An all time favorite breakfast is pancakes, right?!
So, when you transition to a Keto diet, its justifiably assumed that a lot of our favorite foods are out. Like pizza and pancakes/waffles.
Well, that’s just not so with the help of things like coconut flour, almond flour…and the internet.
I originally got this recipe from here and made a couple small tweeks (added 2 scoops AdvoCare Muscle Gain protein, and more vanilla extract).
- 4 ounces cream cheese, softened
- 4 eggs
- 2 teaspoons vanilla extract
- 1 tablespoon sugar substitute (we use baking sucralose)
- 4 tablespoons coconut flour
- 2 scoops AdvoCare Muscle Gain, vanilla
- 2 teaspoons baking powder
- 1 dash cinnamon
- 1/2 teaspoon maple extract (optional)
- almond milk or half and half as needed (we use thinned heavy cream)
- 1. Combine cream cheese, eggs, vanilla, sugar substitute, maple extract, and cinnamon with a blender or mixer.
- 2. Add baking powder and coconut flour, blending again until well combined.
- NOTE: The matter may thicken if left to sit for more than a few minutes.

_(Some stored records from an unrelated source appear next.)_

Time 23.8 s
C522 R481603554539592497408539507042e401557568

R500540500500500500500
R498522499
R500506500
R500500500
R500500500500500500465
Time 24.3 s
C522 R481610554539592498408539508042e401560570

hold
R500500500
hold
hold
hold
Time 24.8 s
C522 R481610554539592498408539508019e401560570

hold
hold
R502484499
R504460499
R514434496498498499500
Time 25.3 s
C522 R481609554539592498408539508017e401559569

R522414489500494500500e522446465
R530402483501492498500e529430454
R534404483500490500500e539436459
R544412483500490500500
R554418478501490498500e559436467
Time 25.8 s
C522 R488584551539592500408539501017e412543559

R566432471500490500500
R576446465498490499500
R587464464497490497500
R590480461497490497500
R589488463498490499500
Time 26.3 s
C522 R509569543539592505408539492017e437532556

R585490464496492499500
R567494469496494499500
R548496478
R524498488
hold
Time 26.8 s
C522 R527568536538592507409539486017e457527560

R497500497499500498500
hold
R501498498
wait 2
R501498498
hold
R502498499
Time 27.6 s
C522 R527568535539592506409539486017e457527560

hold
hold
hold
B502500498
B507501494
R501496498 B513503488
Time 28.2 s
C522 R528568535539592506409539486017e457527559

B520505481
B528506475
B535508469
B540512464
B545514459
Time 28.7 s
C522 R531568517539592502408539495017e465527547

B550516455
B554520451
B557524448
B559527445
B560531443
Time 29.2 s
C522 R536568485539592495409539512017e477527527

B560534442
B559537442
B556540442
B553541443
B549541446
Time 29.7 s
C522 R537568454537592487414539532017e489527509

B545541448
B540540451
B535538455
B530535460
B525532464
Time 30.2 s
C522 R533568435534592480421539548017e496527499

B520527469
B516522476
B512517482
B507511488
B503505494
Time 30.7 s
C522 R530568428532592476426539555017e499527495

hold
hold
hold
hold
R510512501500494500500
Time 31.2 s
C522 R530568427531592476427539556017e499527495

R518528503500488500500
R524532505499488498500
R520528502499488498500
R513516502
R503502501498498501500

If this happens, just add a splash of almond milk, cream, or half and half to thin it again.
- 3. Using an electric griddle set to 325F or a greased pan over medium heat, pour batter to form circles between 4 and 6 inches in diameter.
- 4. Flip pancakes when the edges begin to harden and the surface begins to bubble. Cook on the other side 2-3 minutes, or until golden brown.